Top Nigerian actor Mike Ezuruonye has revealed why he has since rejected film roles that require him to be violent and aggressive, particularly against women.
Mike told Citizen Television’s Lillian Muli in an exclusive One On One interview that the general populace, including children, often mistook him for a violent man and could even run away from him when they came across him on the streets.
The ingenious actor, who easily gels with every role given to him by a film producer – from an affluent prince to a priest to a hapless peasant –, says he was forced to terminate all roles that called him to be aggressive after an “embarrassing” incident at a Lagos airport.
“When I started acting, I was always cast as a very angry guy. A guy who beats women, regardless of the fact that I have never beaten any woman in my life – in the films I was nasty to girls, I did not care… Commercially, it worked and I was getting too much (movie roles),” he narrates.
“I can remember an experience I had at the airport; I was traveling to London and I saw these two really cute kids. When their eyes landed on me, they started running away. So I thought to myself: ‘This is too bad, I think I have done too much of this (bad boy) character,’ and I stopped. I said, ‘No, you guys (movie producers) have to write me into something else if you want me,’” the feted star explained.
“So after much consideration, some characters that could have been given to some old actors were thrown at me. I think I did a good job and that is why today I have refused to be an actor penned down to any genre,” said Mr Ezuruonye.
Mike says he delivers effortlessly in a character that mirrors his real-life personality – that which is extremely opposite from the violence he has exhibited in most movies.

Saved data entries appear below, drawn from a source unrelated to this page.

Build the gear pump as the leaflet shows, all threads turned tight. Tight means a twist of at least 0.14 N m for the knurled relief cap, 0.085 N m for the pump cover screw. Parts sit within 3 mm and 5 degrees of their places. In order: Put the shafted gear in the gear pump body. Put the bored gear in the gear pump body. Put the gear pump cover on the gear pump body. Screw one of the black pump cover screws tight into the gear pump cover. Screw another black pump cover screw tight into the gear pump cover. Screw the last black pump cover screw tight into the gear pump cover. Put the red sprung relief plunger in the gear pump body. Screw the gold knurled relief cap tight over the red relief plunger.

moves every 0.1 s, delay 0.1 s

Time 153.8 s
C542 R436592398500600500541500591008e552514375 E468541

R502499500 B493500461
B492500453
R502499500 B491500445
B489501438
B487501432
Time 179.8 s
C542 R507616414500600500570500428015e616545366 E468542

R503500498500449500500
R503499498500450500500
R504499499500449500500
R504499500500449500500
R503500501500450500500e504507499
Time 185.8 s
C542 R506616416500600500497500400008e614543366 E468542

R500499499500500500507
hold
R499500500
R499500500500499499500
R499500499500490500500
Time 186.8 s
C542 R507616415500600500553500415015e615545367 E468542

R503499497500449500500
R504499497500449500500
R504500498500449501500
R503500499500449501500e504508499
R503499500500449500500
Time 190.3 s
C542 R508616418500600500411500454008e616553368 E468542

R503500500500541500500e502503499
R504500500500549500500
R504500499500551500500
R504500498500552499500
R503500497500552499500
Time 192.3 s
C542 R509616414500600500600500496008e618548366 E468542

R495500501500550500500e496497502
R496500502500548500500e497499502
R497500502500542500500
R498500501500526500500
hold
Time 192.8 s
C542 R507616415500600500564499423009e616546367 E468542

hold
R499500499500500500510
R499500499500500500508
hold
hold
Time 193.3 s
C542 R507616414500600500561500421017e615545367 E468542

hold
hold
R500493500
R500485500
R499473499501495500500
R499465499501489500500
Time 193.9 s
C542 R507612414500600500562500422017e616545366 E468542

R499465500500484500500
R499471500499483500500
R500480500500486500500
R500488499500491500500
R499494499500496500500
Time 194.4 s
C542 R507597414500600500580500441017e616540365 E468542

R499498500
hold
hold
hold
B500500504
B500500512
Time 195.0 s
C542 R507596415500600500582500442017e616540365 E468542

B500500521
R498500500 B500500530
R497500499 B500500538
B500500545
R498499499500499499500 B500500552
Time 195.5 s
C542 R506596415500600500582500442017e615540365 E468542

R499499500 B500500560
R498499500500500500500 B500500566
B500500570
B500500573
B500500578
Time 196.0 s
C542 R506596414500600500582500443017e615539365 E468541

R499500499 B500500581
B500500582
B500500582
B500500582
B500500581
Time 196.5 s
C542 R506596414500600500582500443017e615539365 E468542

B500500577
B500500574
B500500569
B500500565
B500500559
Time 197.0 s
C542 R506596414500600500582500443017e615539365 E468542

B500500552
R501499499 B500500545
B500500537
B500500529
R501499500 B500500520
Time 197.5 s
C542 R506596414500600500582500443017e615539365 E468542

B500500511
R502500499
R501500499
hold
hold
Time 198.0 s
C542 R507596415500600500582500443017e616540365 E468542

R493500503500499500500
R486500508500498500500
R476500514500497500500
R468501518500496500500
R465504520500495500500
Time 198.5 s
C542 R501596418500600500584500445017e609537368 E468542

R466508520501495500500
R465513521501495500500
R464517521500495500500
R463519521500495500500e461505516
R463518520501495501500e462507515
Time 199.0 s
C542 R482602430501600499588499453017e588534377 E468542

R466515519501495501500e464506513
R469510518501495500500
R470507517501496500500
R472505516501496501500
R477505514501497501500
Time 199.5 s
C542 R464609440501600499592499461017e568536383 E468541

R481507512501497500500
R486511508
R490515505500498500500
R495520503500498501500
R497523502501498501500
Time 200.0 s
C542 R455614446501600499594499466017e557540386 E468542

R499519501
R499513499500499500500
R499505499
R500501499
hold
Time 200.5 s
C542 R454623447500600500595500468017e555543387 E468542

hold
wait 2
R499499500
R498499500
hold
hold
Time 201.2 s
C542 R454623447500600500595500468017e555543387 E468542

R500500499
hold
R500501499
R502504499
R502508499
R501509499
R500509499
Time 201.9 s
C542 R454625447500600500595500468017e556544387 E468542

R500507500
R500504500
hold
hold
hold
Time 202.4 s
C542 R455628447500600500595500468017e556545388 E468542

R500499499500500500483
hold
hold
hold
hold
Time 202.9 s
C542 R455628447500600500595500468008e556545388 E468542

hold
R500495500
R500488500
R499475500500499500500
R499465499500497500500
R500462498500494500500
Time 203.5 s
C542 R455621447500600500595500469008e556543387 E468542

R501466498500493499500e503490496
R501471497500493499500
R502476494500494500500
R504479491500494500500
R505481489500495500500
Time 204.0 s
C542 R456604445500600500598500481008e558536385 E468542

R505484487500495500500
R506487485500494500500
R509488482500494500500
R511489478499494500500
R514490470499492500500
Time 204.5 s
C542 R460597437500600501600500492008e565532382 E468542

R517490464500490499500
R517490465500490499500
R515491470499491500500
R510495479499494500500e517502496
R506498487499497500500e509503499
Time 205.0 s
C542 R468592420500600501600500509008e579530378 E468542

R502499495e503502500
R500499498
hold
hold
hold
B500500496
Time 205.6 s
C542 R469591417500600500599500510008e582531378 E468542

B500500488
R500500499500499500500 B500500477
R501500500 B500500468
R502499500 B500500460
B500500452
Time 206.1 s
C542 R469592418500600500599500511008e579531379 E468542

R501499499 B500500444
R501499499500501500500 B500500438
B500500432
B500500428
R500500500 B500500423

“If you give me a role that is not the every day’s literal Mike, then I am challenged. But if you give me something that is me, I am glided,” he said.
So who is Mike, exactly?
“Mike is a city boy. I am not the kind of guy who wouldn’t want to travel. The funny thing is that I started speaking my language (Igbo) when I was 10-years-old and my father was very embarrassed as I would speak in English with the people who had come from my village. He sacked every maid who was working with us and brought every new worker from the village.”